European banks are now well through the process of deleveraging their property books, DTZ said today at the launch of the firm’s Money into Property report for 2014.
In the UK this has driven down the volume of total invested stock (equity and debt) by 6% by the end of 2013, as loans sold at a discount outstrip the volume of new loans that are being made.
However, the picture varies across continental Europe where there has been less deleveraging, with Germany, France and the Nordics recording growth rates of total invested stock between 4% and 5%. Overall money into European property increased in 2013, by 2% to $4.4tn, the report estimates.
“We’re near the end of the bank deleveraging process, particularly in markets like the UK,” said DTZ’s global head of research, Hans Vrensen during a presentation of the firm’s annual report. “We’re beginning to see light at the end of the tunnel”.

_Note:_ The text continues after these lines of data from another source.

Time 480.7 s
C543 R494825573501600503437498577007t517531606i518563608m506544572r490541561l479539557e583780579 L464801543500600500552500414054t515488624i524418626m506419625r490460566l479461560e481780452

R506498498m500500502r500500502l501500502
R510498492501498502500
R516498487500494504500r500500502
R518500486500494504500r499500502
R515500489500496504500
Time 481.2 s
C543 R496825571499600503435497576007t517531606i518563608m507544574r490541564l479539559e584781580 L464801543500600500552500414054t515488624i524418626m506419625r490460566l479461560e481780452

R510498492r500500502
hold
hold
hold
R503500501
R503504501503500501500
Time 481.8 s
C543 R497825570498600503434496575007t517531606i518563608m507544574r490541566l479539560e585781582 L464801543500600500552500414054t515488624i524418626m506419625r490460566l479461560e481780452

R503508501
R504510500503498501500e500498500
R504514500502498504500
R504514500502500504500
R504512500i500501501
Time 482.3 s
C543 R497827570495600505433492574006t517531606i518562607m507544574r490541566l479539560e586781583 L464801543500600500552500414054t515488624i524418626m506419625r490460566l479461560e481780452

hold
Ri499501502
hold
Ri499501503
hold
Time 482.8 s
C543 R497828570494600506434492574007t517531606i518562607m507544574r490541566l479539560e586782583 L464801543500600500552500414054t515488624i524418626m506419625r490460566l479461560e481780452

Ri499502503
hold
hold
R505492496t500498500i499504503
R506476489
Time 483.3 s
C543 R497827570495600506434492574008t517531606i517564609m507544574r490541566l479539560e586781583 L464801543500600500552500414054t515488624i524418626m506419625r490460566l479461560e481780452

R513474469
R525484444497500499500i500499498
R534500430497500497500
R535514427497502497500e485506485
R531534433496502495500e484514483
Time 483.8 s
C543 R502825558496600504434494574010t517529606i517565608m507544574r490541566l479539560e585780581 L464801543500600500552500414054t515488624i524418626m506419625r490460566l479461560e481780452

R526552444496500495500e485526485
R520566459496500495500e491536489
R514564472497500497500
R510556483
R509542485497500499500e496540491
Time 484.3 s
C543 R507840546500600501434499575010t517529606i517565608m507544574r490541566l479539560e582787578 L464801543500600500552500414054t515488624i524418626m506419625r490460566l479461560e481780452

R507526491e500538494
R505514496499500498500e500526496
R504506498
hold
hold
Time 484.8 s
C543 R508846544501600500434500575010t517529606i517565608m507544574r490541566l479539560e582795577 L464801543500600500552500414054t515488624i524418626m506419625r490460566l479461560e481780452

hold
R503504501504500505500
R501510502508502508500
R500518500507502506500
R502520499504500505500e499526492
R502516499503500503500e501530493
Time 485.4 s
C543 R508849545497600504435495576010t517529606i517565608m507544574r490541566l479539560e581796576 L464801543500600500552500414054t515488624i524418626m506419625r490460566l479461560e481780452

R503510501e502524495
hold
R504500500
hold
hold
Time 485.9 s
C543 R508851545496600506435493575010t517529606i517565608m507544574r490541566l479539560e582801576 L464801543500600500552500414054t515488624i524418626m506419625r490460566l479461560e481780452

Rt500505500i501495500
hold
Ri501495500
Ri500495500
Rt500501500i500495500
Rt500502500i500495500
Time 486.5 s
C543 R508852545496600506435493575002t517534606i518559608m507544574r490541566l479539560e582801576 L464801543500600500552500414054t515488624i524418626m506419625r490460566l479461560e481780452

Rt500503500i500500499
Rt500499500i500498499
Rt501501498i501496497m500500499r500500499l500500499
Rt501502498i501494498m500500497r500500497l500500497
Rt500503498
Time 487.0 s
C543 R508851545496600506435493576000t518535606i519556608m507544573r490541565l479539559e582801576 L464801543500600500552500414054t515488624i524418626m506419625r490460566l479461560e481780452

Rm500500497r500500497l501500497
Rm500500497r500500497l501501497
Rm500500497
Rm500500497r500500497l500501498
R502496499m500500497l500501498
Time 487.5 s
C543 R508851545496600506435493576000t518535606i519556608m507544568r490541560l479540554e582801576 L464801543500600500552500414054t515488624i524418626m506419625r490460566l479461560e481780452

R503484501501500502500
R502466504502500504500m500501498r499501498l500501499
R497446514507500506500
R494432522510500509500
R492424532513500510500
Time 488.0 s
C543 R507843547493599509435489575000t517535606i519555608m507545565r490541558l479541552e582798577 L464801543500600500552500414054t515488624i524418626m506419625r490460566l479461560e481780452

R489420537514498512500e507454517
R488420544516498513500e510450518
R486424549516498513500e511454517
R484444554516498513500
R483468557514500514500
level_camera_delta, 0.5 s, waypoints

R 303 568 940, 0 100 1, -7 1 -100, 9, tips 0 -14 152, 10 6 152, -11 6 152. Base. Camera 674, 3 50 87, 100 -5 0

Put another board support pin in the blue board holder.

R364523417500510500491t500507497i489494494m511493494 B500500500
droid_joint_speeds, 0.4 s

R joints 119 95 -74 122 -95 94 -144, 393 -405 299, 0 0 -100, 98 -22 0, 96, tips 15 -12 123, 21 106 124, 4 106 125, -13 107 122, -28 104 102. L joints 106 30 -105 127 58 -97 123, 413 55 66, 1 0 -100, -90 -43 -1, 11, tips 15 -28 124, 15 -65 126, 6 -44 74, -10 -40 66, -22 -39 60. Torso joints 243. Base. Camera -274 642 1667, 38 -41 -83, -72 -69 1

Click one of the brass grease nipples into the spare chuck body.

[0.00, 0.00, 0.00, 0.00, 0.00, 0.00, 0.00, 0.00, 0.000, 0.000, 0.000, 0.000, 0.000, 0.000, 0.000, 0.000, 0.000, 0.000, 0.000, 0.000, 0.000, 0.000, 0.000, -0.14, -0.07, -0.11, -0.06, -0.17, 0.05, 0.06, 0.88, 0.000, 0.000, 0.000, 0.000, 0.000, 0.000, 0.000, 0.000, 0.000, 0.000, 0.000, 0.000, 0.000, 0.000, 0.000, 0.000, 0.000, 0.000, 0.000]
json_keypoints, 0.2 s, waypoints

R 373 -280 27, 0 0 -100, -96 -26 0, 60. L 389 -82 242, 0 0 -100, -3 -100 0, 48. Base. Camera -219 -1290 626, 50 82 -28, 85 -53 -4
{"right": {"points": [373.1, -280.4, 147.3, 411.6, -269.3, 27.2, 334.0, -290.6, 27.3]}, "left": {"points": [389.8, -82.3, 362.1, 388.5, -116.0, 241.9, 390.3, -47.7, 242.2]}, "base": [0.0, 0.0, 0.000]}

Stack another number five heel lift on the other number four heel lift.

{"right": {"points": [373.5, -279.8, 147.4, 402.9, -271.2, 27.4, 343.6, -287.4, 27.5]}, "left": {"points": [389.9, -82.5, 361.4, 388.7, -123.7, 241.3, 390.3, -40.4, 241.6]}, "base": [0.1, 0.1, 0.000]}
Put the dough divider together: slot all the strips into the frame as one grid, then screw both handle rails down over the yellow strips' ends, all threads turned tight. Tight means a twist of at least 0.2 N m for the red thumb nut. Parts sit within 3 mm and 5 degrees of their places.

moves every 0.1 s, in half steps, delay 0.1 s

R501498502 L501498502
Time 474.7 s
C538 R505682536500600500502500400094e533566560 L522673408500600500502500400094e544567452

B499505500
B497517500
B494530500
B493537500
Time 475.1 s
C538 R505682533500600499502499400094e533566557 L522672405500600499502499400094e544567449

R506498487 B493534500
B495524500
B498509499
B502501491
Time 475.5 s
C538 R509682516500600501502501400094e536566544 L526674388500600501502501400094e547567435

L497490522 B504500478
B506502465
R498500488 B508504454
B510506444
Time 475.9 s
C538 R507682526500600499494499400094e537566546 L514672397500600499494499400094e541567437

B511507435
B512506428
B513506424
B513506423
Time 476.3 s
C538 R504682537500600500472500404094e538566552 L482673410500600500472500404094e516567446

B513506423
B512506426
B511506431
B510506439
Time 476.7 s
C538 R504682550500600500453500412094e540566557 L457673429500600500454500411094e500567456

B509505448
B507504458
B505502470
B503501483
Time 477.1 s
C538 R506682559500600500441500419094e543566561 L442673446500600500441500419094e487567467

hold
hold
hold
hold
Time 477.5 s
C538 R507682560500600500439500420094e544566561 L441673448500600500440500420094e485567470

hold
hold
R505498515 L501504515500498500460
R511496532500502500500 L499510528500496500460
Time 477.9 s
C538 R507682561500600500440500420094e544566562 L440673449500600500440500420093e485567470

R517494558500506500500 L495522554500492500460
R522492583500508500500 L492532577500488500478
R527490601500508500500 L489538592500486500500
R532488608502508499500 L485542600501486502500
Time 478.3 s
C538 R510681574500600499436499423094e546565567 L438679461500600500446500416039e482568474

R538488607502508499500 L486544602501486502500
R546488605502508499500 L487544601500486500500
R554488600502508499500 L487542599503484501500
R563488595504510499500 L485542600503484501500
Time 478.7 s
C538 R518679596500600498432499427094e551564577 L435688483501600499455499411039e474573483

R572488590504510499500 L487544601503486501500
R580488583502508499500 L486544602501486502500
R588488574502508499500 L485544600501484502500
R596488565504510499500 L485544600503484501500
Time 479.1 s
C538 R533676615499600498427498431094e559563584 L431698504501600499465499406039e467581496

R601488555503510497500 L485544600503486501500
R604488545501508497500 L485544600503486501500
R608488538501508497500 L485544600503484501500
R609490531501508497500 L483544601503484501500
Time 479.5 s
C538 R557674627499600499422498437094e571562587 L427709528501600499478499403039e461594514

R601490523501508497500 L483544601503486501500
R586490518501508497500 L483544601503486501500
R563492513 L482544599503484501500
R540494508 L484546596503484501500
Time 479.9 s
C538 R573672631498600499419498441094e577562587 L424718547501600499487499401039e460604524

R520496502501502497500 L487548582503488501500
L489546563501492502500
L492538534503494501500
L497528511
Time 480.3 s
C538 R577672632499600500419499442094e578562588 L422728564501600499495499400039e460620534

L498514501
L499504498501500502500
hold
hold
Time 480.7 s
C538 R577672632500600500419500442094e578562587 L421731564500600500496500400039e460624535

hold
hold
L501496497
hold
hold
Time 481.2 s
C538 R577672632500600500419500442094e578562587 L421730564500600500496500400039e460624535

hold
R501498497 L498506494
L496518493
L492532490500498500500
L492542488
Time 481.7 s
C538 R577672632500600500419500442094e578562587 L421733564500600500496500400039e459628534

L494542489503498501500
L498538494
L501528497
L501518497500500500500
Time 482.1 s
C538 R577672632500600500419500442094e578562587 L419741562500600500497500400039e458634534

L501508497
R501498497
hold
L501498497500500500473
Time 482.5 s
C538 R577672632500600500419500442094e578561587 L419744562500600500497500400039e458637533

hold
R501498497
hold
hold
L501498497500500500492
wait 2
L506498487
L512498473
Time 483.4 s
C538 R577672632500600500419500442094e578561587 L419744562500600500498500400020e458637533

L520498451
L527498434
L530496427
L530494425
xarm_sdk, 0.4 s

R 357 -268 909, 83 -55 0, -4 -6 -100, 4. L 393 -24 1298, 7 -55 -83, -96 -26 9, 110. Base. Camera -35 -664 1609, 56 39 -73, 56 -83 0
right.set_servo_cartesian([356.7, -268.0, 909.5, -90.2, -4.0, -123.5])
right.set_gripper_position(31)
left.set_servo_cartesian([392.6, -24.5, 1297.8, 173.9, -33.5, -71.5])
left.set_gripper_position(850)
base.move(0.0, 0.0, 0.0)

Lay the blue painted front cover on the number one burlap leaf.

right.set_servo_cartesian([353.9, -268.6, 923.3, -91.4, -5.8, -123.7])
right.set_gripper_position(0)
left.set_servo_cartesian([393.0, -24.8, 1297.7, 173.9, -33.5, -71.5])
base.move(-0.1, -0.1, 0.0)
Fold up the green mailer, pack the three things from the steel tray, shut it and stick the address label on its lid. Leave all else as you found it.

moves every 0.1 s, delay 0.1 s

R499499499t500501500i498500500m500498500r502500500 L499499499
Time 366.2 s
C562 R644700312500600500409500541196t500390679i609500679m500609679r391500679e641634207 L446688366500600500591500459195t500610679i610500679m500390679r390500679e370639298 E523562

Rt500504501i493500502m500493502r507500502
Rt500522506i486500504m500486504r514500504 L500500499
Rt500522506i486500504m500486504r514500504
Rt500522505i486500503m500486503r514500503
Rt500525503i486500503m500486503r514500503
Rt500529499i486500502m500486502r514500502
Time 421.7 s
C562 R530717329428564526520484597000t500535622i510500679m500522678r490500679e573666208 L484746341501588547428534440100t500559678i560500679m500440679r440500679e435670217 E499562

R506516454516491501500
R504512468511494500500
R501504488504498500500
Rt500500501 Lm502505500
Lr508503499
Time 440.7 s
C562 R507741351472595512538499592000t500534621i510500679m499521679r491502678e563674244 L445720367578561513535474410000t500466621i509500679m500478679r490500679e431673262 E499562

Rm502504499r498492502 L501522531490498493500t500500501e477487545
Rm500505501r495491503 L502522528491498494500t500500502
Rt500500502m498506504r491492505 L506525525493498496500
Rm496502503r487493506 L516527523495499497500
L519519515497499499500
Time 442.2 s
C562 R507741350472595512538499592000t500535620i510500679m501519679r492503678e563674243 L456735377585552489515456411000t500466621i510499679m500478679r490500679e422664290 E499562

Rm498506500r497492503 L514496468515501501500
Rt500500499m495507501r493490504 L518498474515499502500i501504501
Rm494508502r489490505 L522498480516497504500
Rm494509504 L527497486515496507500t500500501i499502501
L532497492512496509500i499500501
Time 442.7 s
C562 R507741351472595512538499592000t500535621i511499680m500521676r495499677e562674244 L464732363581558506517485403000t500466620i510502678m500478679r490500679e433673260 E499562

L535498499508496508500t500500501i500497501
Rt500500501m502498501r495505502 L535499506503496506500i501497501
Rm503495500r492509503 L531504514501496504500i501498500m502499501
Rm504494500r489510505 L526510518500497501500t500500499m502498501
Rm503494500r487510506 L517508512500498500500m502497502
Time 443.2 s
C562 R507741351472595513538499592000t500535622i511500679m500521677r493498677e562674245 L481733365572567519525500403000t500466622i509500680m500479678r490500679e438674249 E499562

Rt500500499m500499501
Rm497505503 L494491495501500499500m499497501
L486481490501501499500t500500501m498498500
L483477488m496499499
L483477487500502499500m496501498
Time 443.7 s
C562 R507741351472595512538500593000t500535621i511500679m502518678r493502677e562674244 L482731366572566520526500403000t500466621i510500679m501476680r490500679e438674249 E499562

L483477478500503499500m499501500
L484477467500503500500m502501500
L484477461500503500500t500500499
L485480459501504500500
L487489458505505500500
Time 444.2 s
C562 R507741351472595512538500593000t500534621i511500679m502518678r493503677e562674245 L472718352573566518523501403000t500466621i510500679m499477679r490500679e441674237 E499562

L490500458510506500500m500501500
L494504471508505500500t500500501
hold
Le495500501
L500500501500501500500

Nearly 50% of lenders who were surveyed for the report have completed their work out of prime loans; 80% have started work out of non-prime loans. DTZ interviewed nearly 200 lenders and investors in March and April 2014.
“Markets like Italy and Spain still have a way to go in this work out. At the end of the day this deleveraging has been triggered by regulatory changes by central banks as well as the European Banking Authority and if the results of the Asset Quality Review at the end of this summer are good – as we’re anticipating – we feel the process is closer to the end than the beginning,” Vrensen said.
He suggested that the impact of the financial crisis is finally wearing off. “The single biggest change over the past year is that lenders have become much more optimistic,” he said.
The report shows a significant upswing in lenders’ sentiment, with about 40% believing the recovery started this year compared to just 5% that thought it had begun in 2013.
Vrensen said risk appetite for new lending has returned and there are also more lenders open to speculative development finance.
The lending landscape has changed towards more diversified sources of capital. “Non-bank lenders are picking up the slack from banks forced to deleverage”, he said.
Non-bank lenders increased their lending in Europe in 2013 by £20bn more than the previous year, a 46% increase. By contrast, commercial banks lent £60bn less last year.
Average leverage on all European invested stock continued to fall during 2013 – to 56% the report showed. Globally it has also fallen to 56% from 64% at the peak.